4.5 Metabolitos correlacionados con los tratamientos de raleo
Teniendo en consideración el criterio del VIP para discriminar los metabolitos
correlacionados con los tratamiento de raleo, se graficaron estos metabolitos:
42
Figura 10: Bi-gráfico de proyecciones latentes con análisis discriminante (PLS-DA, Partial Least Square Regression- Discriminant Analysis). Las variables
categóricas se muestran en color rojo y representan los tratamientos de raleo (raleo comercial y sin raleo), y los estados de desarrollo (S1, S2, S3, Cosecha y
Consumo).
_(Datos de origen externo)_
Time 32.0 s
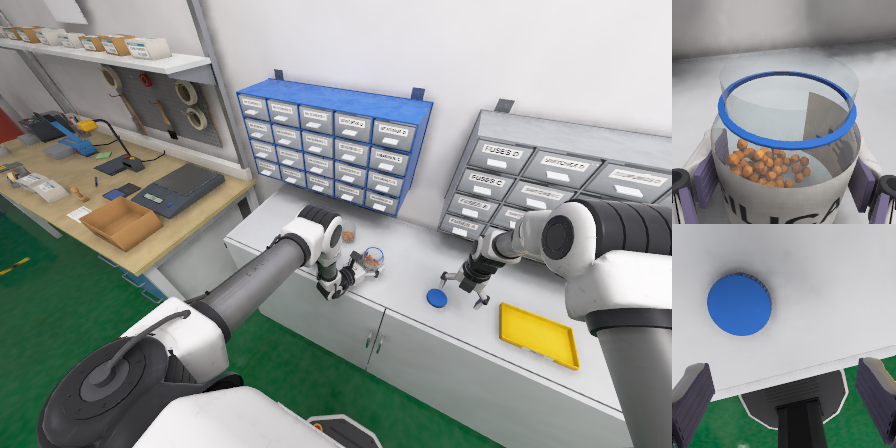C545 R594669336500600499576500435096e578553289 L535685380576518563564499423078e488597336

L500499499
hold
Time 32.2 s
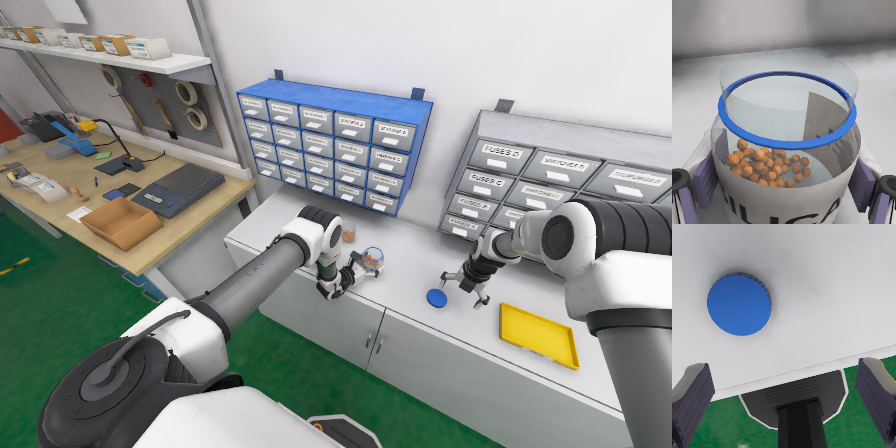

Las variables predictoras se muestran en color azul y representan a metabolitos polares como azúcares, aminoácidos y ácidos orgánicos.
43
4.5.1 Azúcares
La cantidad de glucosa durante el desarrollo mostró diferencias significativas
durante la etapa S1 y la madurez de consumo, donde los frutos del árbol sin raleo tienen
mayor cantidad de glucosa que los frutos del árbol con raleo comercial (Figura 11A). No
existen diferencias significativas en los frutos del árbol sin raleo a lo largo del desarrollo,
sin embargo, para los frutos del árbol con raleo comercial, existen diferencias entre el
estado S2 con respecto a todos los otros estados del desarrollo. En relación a la cantidad de
fructosa (Figura 11B), se observaron diferencias significativas entre los frutos del árbol sin
raleo y los frutos del árbol con raleo comercial en la etapas S2 y la madurez de consumo, en
donde se observa que hay una mayor cantidad de fructosa en los frutos del árbol sin raleo.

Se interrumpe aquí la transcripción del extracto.